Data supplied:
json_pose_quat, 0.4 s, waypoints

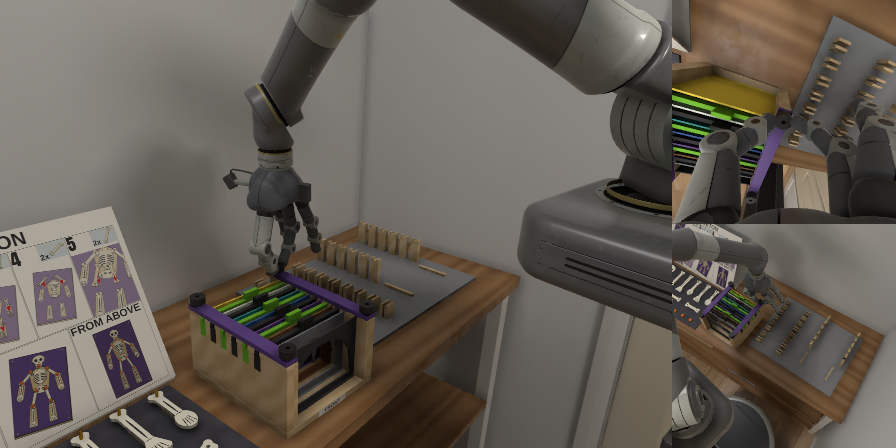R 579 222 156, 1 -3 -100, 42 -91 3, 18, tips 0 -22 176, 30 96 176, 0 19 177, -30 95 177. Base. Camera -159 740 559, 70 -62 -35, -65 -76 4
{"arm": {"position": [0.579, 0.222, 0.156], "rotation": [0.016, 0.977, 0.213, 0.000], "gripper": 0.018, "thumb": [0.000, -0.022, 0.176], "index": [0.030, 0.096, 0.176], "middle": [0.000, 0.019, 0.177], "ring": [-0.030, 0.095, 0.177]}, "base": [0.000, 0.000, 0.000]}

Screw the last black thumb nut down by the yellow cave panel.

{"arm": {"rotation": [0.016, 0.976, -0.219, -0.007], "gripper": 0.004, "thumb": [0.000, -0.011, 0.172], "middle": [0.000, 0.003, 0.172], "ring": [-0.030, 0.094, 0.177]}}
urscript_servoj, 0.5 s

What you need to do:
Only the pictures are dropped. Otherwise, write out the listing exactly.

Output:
json_pose_quat, 0.4 s, waypoints

R 579 222 156, 1 -3 -100, 42 -91 3, 18, tips 0 -22 176, 30 96 176, 0 19 177, -30 95 177. Base. Camera -159 740 559, 70 -62 -35, -65 -76 4
{"arm": {"position": [0.579, 0.222, 0.156], "rotation": [0.016, 0.977, 0.213, 0.000], "gripper": 0.018, "thumb": [0.000, -0.022, 0.176], "index": [0.030, 0.096, 0.176], "middle": [0.000, 0.019, 0.177], "ring": [-0.030, 0.095, 0.177]}, "base": [0.000, 0.000, 0.000]}

Screw the last black thumb nut down by the yellow cave panel.

{"arm": {"rotation": [0.016, 0.976, -0.219, -0.007], "gripper": 0.004, "thumb": [0.000, -0.011, 0.172], "middle": [0.000, 0.003, 0.172], "ring": [-0.030, 0.094, 0.177]}}
urscript_servoj, 0.5 s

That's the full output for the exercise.